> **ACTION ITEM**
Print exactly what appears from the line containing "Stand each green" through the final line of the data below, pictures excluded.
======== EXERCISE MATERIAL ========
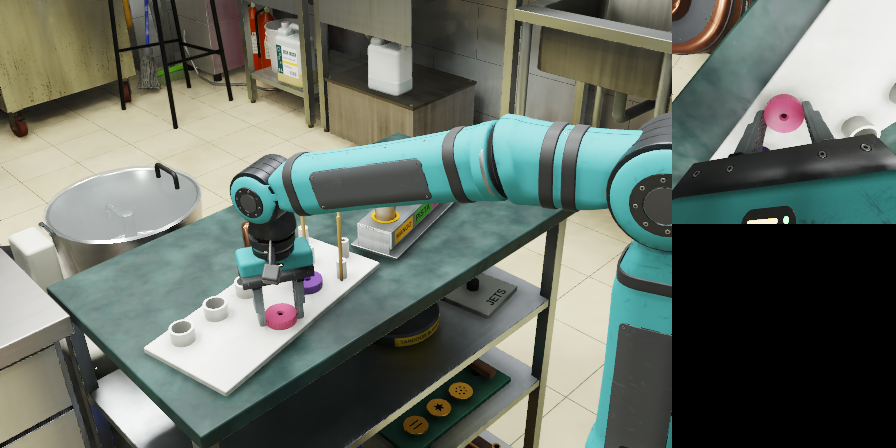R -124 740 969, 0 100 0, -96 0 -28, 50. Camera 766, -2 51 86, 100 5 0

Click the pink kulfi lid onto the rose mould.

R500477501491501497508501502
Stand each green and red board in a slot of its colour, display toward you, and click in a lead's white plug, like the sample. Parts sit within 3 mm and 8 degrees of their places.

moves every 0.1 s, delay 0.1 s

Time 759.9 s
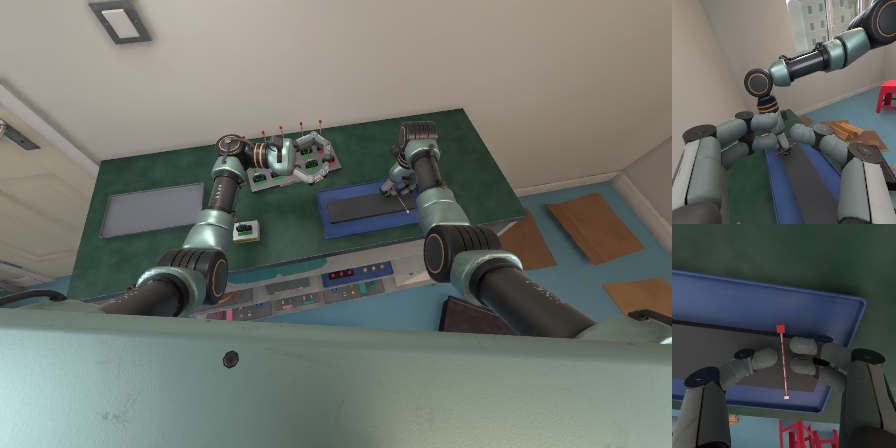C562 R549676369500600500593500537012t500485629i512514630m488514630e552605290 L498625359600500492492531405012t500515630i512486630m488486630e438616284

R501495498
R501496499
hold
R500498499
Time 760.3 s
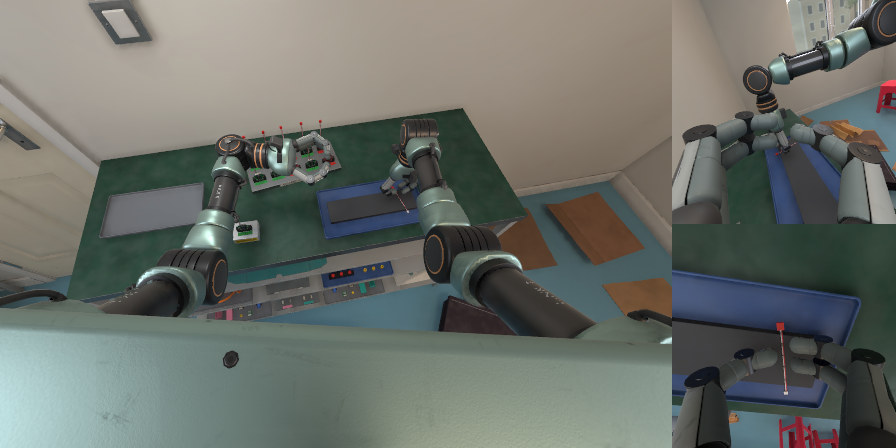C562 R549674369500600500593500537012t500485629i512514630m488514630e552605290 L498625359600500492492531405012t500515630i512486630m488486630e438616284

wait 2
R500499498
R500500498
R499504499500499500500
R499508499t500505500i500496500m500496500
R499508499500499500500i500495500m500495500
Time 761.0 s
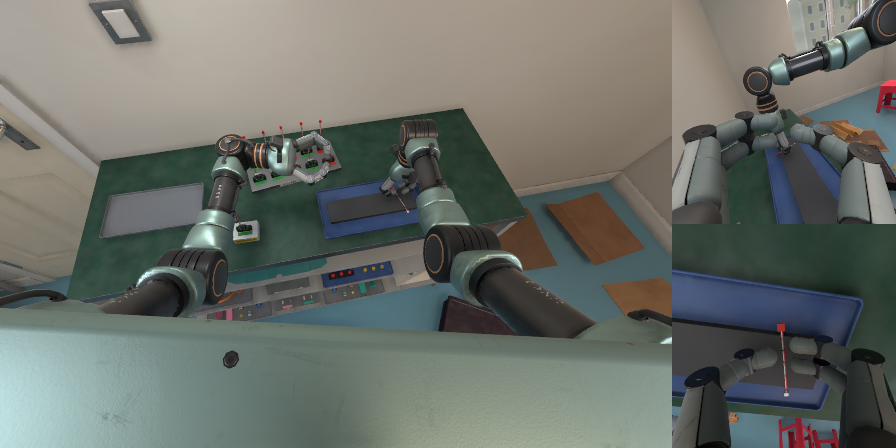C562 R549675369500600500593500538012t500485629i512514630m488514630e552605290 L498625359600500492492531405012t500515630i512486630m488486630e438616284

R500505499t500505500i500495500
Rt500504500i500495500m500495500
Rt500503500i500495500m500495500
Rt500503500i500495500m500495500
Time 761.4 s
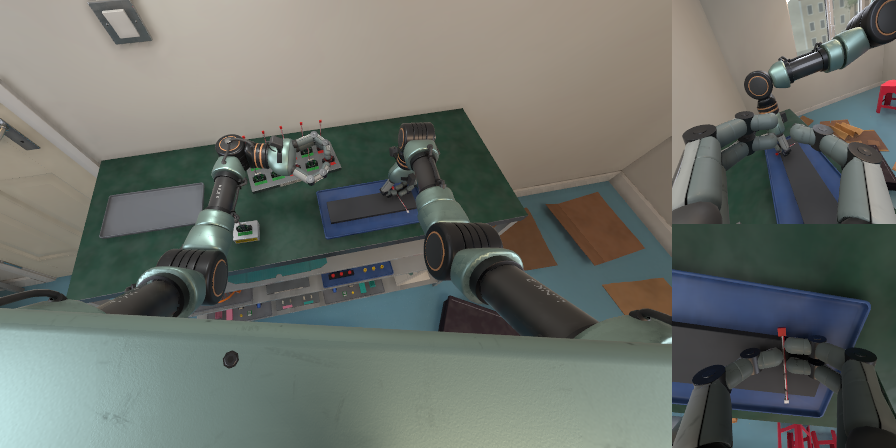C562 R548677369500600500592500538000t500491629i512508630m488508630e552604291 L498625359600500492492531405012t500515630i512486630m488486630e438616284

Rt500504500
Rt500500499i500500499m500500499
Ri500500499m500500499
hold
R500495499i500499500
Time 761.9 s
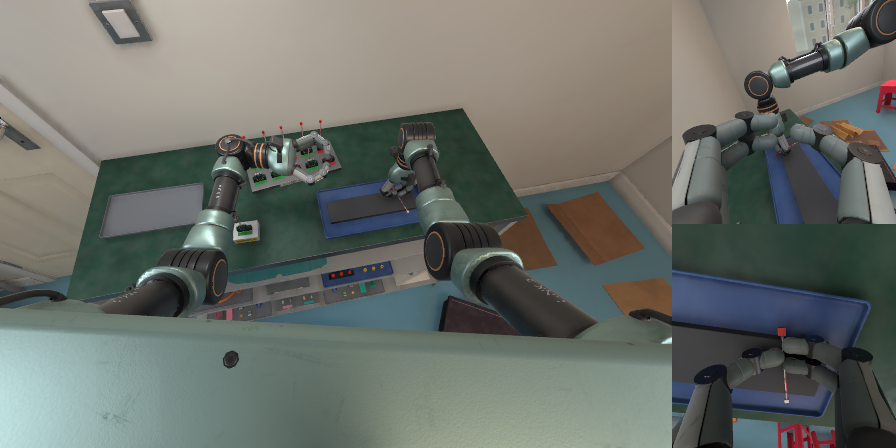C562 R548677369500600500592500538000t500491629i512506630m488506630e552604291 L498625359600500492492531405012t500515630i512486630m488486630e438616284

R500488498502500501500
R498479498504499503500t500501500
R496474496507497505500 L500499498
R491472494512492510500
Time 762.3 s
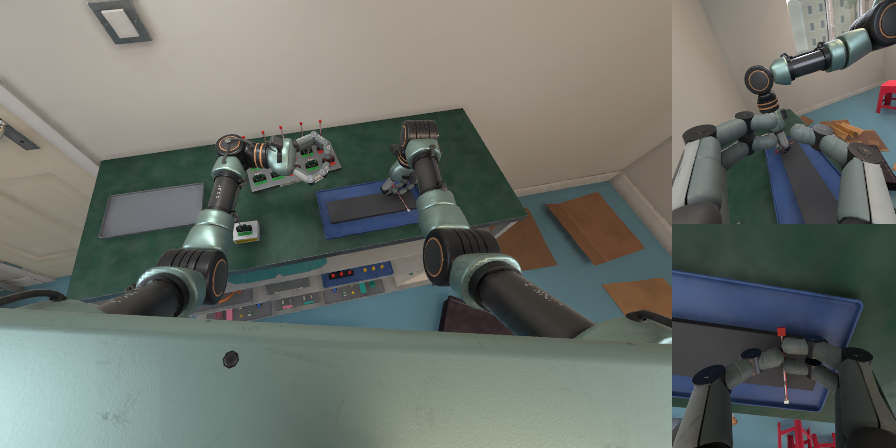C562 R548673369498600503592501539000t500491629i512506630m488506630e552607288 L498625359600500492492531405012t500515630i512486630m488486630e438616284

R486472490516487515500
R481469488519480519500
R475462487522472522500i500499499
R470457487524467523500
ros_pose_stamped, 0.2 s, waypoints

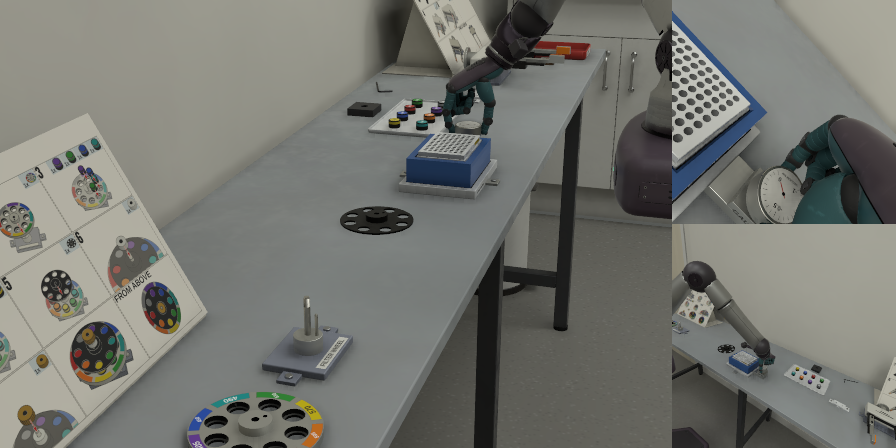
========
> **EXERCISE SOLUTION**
Stand each green and red board in a slot of its colour, display toward you, and click in a lead's white plug, like the sample. Parts sit within 3 mm and 8 degrees of their places.

moves every 0.1 s, delay 0.1 s

Time 759.9 s
C562 R549676369500600500593500537012t500485629i512514630m488514630e552605290 L498625359600500492492531405012t500515630i512486630m488486630e438616284

R501495498
R501496499
hold
R500498499
Time 760.3 s
C562 R549674369500600500593500537012t500485629i512514630m488514630e552605290 L498625359600500492492531405012t500515630i512486630m488486630e438616284

wait 2
R500499498
R500500498
R499504499500499500500
R499508499t500505500i500496500m500496500
R499508499500499500500i500495500m500495500
Time 761.0 s
C562 R549675369500600500593500538012t500485629i512514630m488514630e552605290 L498625359600500492492531405012t500515630i512486630m488486630e438616284

R500505499t500505500i500495500
Rt500504500i500495500m500495500
Rt500503500i500495500m500495500
Rt500503500i500495500m500495500
Time 761.4 s
C562 R548677369500600500592500538000t500491629i512508630m488508630e552604291 L498625359600500492492531405012t500515630i512486630m488486630e438616284

Rt500504500
Rt500500499i500500499m500500499
Ri500500499m500500499
hold
R500495499i500499500
Time 761.9 s
C562 R548677369500600500592500538000t500491629i512506630m488506630e552604291 L498625359600500492492531405012t500515630i512486630m488486630e438616284

R500488498502500501500
R498479498504499503500t500501500
R496474496507497505500 L500499498
R491472494512492510500
Time 762.3 s
C562 R548673369498600503592501539000t500491629i512506630m488506630e552607288 L498625359600500492492531405012t500515630i512486630m488486630e438616284

R486472490516487515500
R481469488519480519500
R475462487522472522500i500499499
R470457487524467523500
ros_pose_stamped, 0.2 s, waypoints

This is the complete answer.